The idea for Rosenfeldt’s research stems from his love for the environment. Describing himself as "a good steward to the environment," the Ohio native realized that endocrine-disrupting compounds had possible pernicious effects on the environment. These substances can affect hormonal systems in a manner that has adverse effects on the exposed organism or on its offspring. They include effects on embryos, gonads and reproductive behavior that can eventually lead to reduced reproduction and deterioration of not only quantity, but also condition of a population.

"Male fishes exposed to estrogenic chemicals in river water were found to produce proteins that only female fishes normally produce," Rosenfeldt said. "Alligators and turtles affected by a pesticide spill have deformed or undersized penises and the females have double the normal levels of estrogen. The list of environmental problems goes on and on. At this point the problem has only been linked in animals, but if you extrapolate that to human beings as animals, then it may be a problem for us in the future. This is something we must address, especially since it is a particular problem pregnant women and developing children who consume possibly contaminated drinking water."

For Rosenfeldt’s MS research, he used UV light in combination with H2O2 to destroy three endocrine-disrupting compounds: Bisphenol-A, Ethinyl Estradiol, and Estradiol. He then examined how fast the compounds degraded under UV light with H2O2, and modeled their destruction.

"These compounds have been found in high levels in streams and rivers all over the US, Europe and Japan," Rosenfeldt said. "Suppose you’re a manager of a water treatment plant and you want to destroy these compounds. My model would allow people to see how fast these compounds would degrade if they were to include UV in their water treatment plan."

Rosenfeldt said that his Ph.D. research would deal with what these compounds would be turned into, and whether their byproducts would be as estrogenic as the initial product. For his Ph.D., he also wants to compare the UV/H2O2 process to the ozone oxidation process to see which is more energy-efficient for oxidizing chemical contaminants.

To facilitate his study of the comparison, Rosenfeldt traveled last November to the Swiss Federal Institute for Environmental Science & Technology (EAWAG).

"It was my first time to Switzerland," Rosenfeldt said. "I was given the privilege of working with some of the best scientists in the world, like Urs von Gunten, who is the head of the Water Resources and Drinking Water department at EAWAG. I learned a lot in those two months I was there, and it was an incredible experience. You would walk down the hall and be able to strike up a conversation with some extremely famous scientist. Whether that conversation was about science or skiing didn’t really matter, you still came away learning something cool."

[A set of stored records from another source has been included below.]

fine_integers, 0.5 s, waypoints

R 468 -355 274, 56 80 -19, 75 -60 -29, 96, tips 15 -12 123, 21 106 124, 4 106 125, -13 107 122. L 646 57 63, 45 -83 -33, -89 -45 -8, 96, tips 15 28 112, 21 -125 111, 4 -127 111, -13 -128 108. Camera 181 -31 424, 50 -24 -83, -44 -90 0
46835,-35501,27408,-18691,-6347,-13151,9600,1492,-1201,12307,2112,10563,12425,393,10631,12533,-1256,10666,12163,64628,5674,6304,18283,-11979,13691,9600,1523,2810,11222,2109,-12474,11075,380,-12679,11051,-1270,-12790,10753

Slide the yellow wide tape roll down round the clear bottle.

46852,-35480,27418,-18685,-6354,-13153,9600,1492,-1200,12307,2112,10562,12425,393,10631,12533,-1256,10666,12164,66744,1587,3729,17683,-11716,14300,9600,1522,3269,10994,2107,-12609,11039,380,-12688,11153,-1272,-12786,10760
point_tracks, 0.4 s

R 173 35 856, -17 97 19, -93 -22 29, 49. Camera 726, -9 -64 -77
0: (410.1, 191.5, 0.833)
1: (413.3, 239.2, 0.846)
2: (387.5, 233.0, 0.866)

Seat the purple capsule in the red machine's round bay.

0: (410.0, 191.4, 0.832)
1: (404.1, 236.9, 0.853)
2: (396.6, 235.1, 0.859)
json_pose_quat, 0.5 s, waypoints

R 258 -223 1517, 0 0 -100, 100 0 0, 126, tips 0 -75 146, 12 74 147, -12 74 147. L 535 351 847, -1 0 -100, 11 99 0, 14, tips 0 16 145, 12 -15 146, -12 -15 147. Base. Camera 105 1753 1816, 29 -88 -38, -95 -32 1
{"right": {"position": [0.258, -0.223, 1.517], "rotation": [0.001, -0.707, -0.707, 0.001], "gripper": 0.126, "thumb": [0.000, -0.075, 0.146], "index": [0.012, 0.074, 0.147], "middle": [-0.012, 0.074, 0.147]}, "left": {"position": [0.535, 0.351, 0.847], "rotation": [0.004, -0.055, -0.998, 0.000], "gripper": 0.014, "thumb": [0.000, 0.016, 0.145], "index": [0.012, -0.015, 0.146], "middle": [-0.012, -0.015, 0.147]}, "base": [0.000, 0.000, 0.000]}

Rosenfeldt said that after he is done with his Ph.D. in 2006, he wants to be an environmental science or environmental engineering professor.

"The challenge for me would be to get the kids as excited about environmental engineering as I am. They might come in to my class thinking it’s just another course to trudge through, but there are some really interesting problems with the environment right now. These students are the future preservers of our environment and protectors of our health, and having the opportunity to teach them some of the tools they’ll need for that task is very exciting."